Thursday, April 27th 4-6 PM : Amy Borovoy “Japan Studies in the Postwar Era: Reflections on Modernity and Society in American Social Thought”

Amy Borovoy

Associate Professor of East Asian Studies, Princeton University

“Japan Studies in the Postwar Era: Reflections on Modernity and Society in American Social Thought”

Thursday, April 27

4-6 PM

CEAS 319 (Harris School, 1155 E 60th St.)

Please join the East Asia: Transregional Histories Workshop and the Committee on Japanese Studies in welcoming Professor Amy Borovoy (Princeton University) as she presents a section of her new project. Professor Borovoy has provided the following abstract for her talk:

In the decades following World War II, Japan emerged as a “place to think with” for American social scientists. Until 1945, Japan studies had been centered in Europe.
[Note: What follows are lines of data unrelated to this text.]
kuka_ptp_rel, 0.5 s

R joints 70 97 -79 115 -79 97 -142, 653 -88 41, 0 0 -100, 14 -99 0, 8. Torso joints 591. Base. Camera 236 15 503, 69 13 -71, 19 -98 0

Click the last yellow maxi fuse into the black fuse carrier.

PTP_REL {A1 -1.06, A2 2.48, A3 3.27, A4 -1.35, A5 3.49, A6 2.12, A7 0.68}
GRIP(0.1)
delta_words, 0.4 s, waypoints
Although understanding “total war” was the initial provocation for American social science research, as in the 1946 classic, The Chrysanthemum and the Sword, not long after, social scientists began to see in Japan compelling forms of socio-centrism, social community and cultural identity. By the 1970s, Japan studies had become fruitful terrain for reflecting on the excesses of American liberal individualism. In this project, I analyze this process through a series of canonical texts in anthropology and sociology, from Benedict, to occupation-era village studies, to Thomas P. Rohlen’s ethnography of a Japanese bank and Ezra Vogel’s Japan as Number One. Japan’s modernity offered powerful insights for those wrestling with American post-industrial society, but it was an experiment made possible by a particular historical moment, and one that raised as many questions as it answered.

As always, first-time attendees are welcome. Light refreshments and snacks will be served. This event is sponsored by the Committee on Japanese Studies at the Center for East Asian Studies.
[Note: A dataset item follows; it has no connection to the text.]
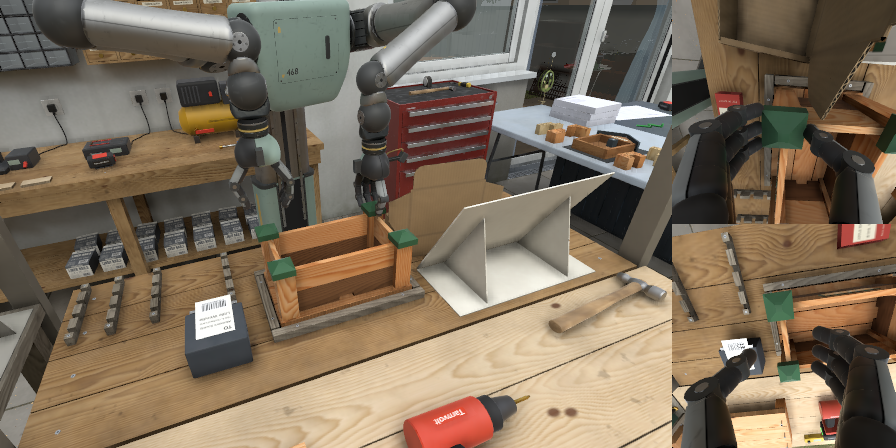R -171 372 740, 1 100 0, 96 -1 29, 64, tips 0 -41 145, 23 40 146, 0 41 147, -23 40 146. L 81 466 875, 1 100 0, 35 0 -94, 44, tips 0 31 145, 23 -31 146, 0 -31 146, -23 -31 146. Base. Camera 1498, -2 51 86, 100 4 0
If you have any questions or require assistance to attend, please contact Jessa Dahl at jdahl@uchicago.edu or Erin Newton at emnewton@uchicago.edu.

November 11 4PM–David Andrew Knight (Co-sponsor with APEA)

David Andrew Knight

“Plain Becomes Patterned: Li Deyu and the White Lotus”

Friday, November 11, 4-6 PM

CEAS 319 (1155 E 60th St)

Discussant:

Yiren Zheng (EALC)

The East Asia: Transregional Histories Workshop, in conjunction with the Art and Politics of East Asia Workshop, is delighted to host David Andrew Knight next Friday, 11/11. Below is a brief abstract of the work:

This paper is part of a larger project that situates the fu 賦 poetry of the ninth century minister Li Deyu 李德裕 (787-850) within the context of his life. Through the focal point of a fu poem about a white lotus flower written by Li Deyu, one of the most powerful men of his day, I will demonstrate how this poem captures a retrievable moment of poetic creation. I have discovered that Li Deyu’s fu poem on the white lotus is a literary recreation of his encounter with the fifteen year old Xu Pan who was soon to become his concubine. By analyzing a key stanza in the poem, I will illuminate the links between Li’s literary life and his real life.

The paper can be found at the East Asia: Transregional Histories workshop website at this link. The password is “lotus”. Please do not cite or circulate this paper without express permission of the author.

As always, first-time attendees are welcome. Light refreshments and snacks will be served.